Sunday, 12/10/2017 9:43:25 PM

Sunday, December 10, 2017 9:43:25 PM

Post# of 21531
You're right about that. Not many brave enough to target severe. I think Alkon did the right thing by going after that sector. No questions as whether individuals had been misdiagnosed or issues like that. I do however think they may have made a mistake with the original trial design as far as alternating the 20 and 40 doses over 12 week intervals.

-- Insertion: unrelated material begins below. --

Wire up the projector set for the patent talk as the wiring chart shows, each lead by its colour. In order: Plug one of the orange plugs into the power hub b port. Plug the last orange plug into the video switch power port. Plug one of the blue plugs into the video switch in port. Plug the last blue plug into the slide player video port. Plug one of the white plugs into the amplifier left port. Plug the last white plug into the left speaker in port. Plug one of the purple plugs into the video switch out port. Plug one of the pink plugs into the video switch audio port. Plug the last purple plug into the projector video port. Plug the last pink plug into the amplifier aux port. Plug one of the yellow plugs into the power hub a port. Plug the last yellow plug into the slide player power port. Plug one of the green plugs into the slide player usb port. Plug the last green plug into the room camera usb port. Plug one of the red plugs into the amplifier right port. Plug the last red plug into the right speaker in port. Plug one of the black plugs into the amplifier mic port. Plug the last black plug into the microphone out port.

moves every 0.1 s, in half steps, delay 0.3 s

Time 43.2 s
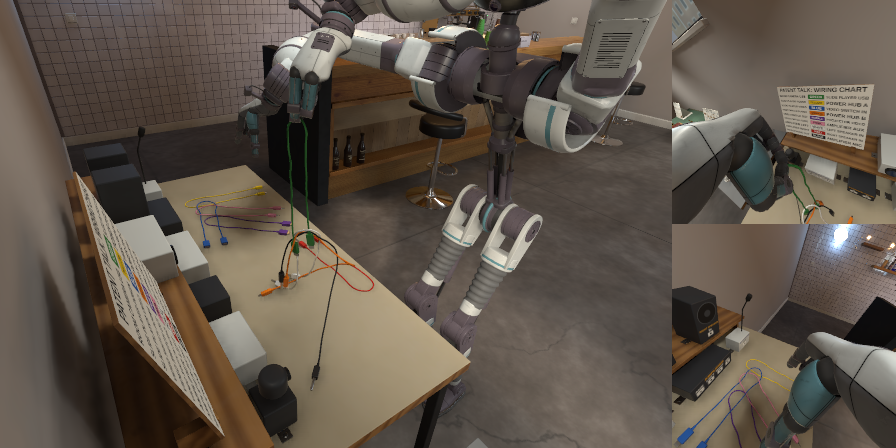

I understand the hope of the larger dose providing even better results but 20 to 25 ug had been used with significant improvements on the compassionate use patients and at a minimum, they already new side effects would be worse with the higher dose.

I mean the company now knows what dosage to use going forward which is a big plus, but they still need to come up with optimal intervals to give the drug. If they had to revise the trial midstream due to 40 ug side effects, which apparently they did, it would have been really beneficial to bump the 20 ug patients from 12 to 24 weeks while they already had them on the drug. Looking at the CU patient results, the averages of the 35 or so patients on the 20 ug in the 2b study seem to match up well and if that pattern held (which is certainly suggested from the data presented in July regarding the 17 week data point and comments made by Wilke earlier) then a 24 week study could have been blockbuster for us. Instead its caused a major delay.

Can't wait to see further results as the 10q stated. Would really like to see if any larger response in APOE4 patients. Wonder if this could be a reason for Dr. Perry signing on?